Monday, 17 Muharram 1441 / 16 September 2019

Monday, 17 Muharram 1441 / 16 September 2019

Sebut 300 Juta Muslim Radikal, Kampus Melbourne Islamofobia?

Selasa 10 Sep 2019 01:10 WIB

Red:

abc news

abc news

Kutipan itu berasal dari pernyataan seorang aktivis yang memang dikenal anti-Muslim.

Tayeba Quddus terkejut ketika ia melihat materi kuliah soal keberagaman yang menyebutkan saat "sebagian Muslim damai", ada hingga 300 juta Muslim yang termasuk "radikal yang ingin merusak dan membunuh".

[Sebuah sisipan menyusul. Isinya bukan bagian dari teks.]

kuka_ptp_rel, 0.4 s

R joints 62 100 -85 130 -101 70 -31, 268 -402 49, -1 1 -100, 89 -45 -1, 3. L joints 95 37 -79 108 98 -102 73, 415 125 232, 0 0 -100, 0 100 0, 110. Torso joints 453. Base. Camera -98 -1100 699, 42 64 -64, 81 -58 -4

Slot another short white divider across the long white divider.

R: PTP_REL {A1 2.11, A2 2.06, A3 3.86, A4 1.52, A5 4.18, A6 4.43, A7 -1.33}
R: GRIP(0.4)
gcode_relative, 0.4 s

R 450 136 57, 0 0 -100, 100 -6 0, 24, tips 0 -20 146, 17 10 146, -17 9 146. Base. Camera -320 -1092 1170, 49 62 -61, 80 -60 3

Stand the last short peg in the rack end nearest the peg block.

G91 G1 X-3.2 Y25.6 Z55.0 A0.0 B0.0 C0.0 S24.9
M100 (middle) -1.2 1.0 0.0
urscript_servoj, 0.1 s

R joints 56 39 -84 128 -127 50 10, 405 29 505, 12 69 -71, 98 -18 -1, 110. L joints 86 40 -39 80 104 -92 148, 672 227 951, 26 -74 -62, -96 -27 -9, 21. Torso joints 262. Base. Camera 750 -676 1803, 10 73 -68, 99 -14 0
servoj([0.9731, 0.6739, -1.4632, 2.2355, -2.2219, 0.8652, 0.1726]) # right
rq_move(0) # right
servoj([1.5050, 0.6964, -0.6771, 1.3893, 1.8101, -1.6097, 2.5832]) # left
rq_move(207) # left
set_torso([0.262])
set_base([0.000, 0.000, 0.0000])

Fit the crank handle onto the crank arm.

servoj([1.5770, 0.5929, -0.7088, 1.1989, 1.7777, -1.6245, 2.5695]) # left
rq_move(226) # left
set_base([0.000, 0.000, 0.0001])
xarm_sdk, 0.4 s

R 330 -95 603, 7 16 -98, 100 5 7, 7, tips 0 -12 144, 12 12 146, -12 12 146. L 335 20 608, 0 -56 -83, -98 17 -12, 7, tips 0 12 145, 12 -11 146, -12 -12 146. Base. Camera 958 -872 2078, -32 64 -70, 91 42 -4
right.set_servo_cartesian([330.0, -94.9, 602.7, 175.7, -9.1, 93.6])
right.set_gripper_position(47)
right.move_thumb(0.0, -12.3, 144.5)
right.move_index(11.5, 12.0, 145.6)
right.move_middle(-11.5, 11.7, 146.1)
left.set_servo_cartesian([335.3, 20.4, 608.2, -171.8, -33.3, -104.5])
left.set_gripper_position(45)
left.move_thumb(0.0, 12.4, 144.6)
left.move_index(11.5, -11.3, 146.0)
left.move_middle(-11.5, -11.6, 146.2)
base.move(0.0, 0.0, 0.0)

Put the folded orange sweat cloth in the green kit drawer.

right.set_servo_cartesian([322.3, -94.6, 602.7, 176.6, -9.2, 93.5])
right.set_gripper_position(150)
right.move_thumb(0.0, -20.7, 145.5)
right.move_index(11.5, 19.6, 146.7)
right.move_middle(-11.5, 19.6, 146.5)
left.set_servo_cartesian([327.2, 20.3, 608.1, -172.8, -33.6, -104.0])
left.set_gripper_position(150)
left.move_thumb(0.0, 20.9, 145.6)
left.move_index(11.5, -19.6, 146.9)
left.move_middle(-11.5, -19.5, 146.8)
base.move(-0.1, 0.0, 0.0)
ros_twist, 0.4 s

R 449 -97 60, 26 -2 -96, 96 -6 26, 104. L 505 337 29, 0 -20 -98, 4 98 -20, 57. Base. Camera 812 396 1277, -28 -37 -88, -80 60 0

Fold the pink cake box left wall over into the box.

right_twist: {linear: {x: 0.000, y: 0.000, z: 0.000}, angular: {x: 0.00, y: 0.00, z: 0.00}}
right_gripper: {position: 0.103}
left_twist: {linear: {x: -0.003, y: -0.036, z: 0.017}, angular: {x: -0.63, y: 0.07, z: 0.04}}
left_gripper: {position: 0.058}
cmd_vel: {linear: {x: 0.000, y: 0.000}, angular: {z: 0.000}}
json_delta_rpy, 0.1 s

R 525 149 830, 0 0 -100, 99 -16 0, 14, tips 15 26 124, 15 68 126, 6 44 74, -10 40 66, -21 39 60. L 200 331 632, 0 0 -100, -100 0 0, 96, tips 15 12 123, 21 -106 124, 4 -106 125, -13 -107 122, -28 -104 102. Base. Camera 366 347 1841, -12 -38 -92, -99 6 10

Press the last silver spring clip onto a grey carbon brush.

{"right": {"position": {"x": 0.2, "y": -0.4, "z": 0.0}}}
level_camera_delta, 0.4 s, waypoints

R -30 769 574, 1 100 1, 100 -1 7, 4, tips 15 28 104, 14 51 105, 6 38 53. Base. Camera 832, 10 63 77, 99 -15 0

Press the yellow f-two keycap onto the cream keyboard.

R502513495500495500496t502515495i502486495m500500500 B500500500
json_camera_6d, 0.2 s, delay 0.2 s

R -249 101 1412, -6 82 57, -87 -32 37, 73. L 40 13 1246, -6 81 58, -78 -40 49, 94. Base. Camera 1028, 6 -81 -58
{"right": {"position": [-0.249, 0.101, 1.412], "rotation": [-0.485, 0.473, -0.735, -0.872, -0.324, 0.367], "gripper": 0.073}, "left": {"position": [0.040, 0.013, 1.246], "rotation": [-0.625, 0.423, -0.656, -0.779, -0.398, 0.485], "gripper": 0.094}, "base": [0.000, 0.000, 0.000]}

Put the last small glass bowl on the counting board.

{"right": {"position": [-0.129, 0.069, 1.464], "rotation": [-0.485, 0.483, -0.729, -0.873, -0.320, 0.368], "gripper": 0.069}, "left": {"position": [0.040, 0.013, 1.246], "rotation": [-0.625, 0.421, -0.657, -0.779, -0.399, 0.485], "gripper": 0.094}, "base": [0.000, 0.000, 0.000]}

Kutipan tersebut berasal dari pernyataan seorang aktivis yang memang dikenal sebagai seorang anti-Muslim dan membuat Tayeba merasa "kecil hati" dan bingung dengan apa yang ia sebut sebagai "sikap kebencian yang memuakkan".

"Mengingat apa yang terjadi di Christchurch, dan gerakan ekstremisme sayap kanan yang ada, serta kampanye politik yang berusaha menjelekkan sebagian besar Muslim, sangatlah tidak membantu mengeluarkan pernyataan-pernyataan tersebut di saat iklim sekarang ini, yang justru mendukung gerakan-gerakan tersebut," ujar Tayeba.

Mahasiswi berusia 26 tahun itu sebelumnya sudah terganggu saat diskusi di salah satu mata kuliah di Holmesglen Insititute di Melbourne. Ia mengaku para mahasiswa diizinkan berbagi pemikiran mereka yang justru klise dan palsu tentang Muslim.

Ia pernah mengadukan hal ini kepada dosennya, yang kemudian menerimanya, tapi tetap memuatnya sebagai materi kuliah online.

 

Tidak puas dengan sikap dosennya, ia mengadukan masalah ini ke 'Victorian Equal Opportunity' dan 'Human Rights Commission'.

Tak lama setelah itu, Holmesglen Institute menurunkan materi kuliah online tersebut dan menyatakan permohonan maaf. Mereka juga berjanji untuk memberikan pelatihan kepada para dosen terkait hal ini.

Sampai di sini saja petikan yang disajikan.